Archive | 2019
On the Role of Hub and Orphan Genes in the Diagnosis of Breast Invasive Carcinoma
Abstract
Network information is gaining importance in the generation of predictive models in cancer genomics, with the premise that prior biological knowledge offers the models interpretability and reproducibility, an invaluable contribution in precision medicine. This work evaluates the usefulness of accounting for gene network information provided by the data correlation structure and external STRING information in the classification of Breast Invasive Carcinoma (BRCA) RNA-Seq data from The Cancer Genome Atlas (TCGA) into tumor and normal tissue, by sparse logistic regression (SLR). Within the correlation-based approaches, two directions were investigated: first, imposing smaller penalties on hub genes, i.e., highly connected genes in the network (hubSLR); second, favouring the selection of orphan or weakly correlated genes (orphanSLR).
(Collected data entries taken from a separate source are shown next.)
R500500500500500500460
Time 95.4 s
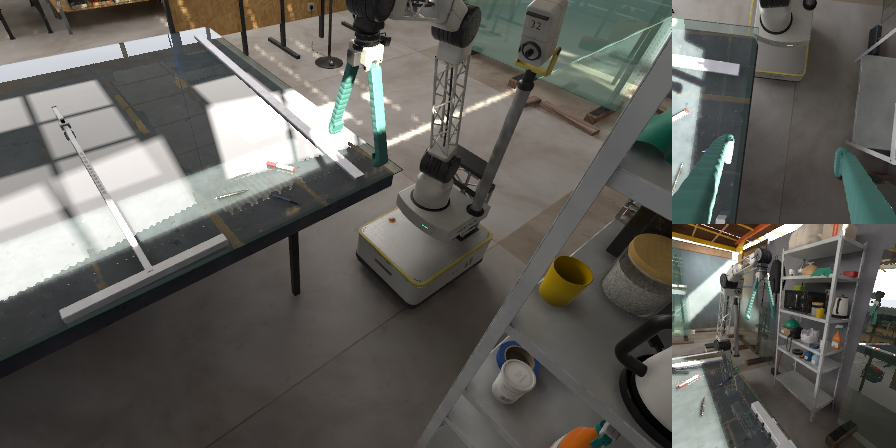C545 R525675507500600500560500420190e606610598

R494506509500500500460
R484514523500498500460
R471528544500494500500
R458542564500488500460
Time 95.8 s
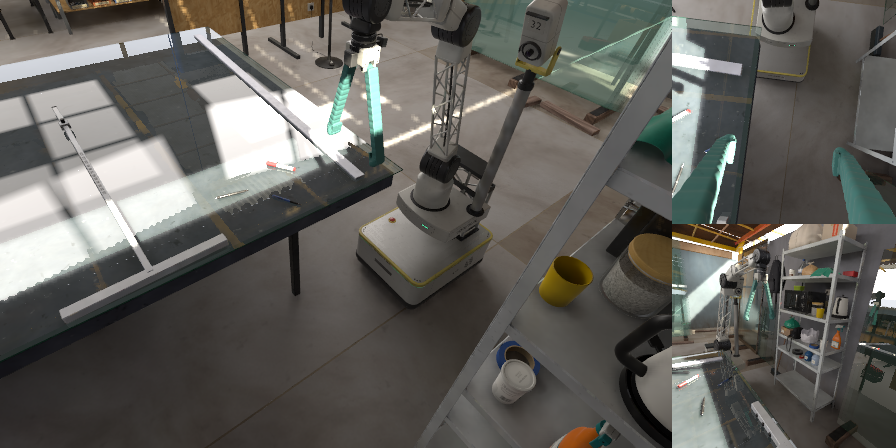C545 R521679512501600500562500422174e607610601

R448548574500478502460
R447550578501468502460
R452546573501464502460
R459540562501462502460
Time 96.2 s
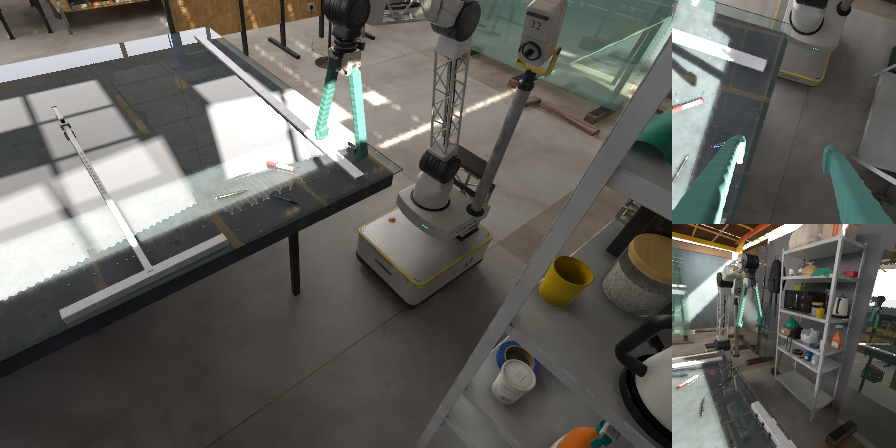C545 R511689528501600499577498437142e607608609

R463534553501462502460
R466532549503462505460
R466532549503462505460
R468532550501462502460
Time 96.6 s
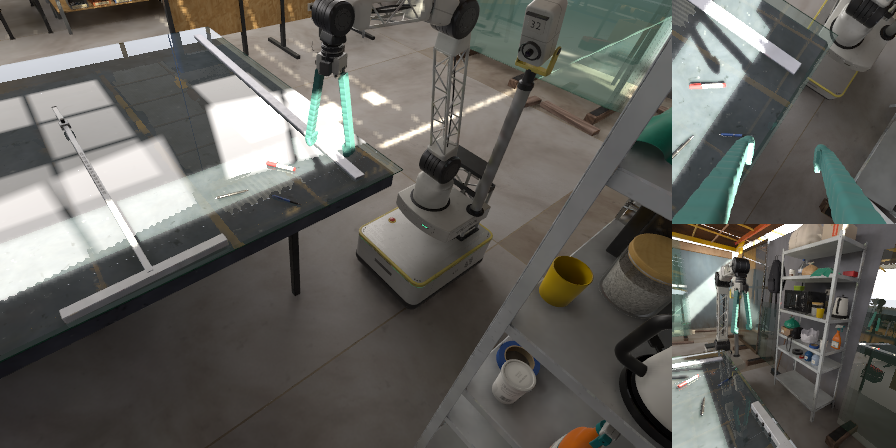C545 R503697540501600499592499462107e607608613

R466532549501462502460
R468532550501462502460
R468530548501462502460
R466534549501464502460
Without loss of predictive ability, a considerable overlap between the genes selected by the methods was achieved, with fewer genes exclusively selected by each method. Besides a consensus list of genes, the complementarity offered by sets of genes exclusively selected by each model based on different network information shall be regarded as a means to enhance biological interpretability, drawing attention to genes with a known role in the network, either hubs, orphans or highly connected genes in protein-protein interaction networks. This represents a major advantage over non network-based methods, enabling the disclosure of the relevance of known gene subnetworks in the disease under study, while boosting biomarker discovery and precision medicine.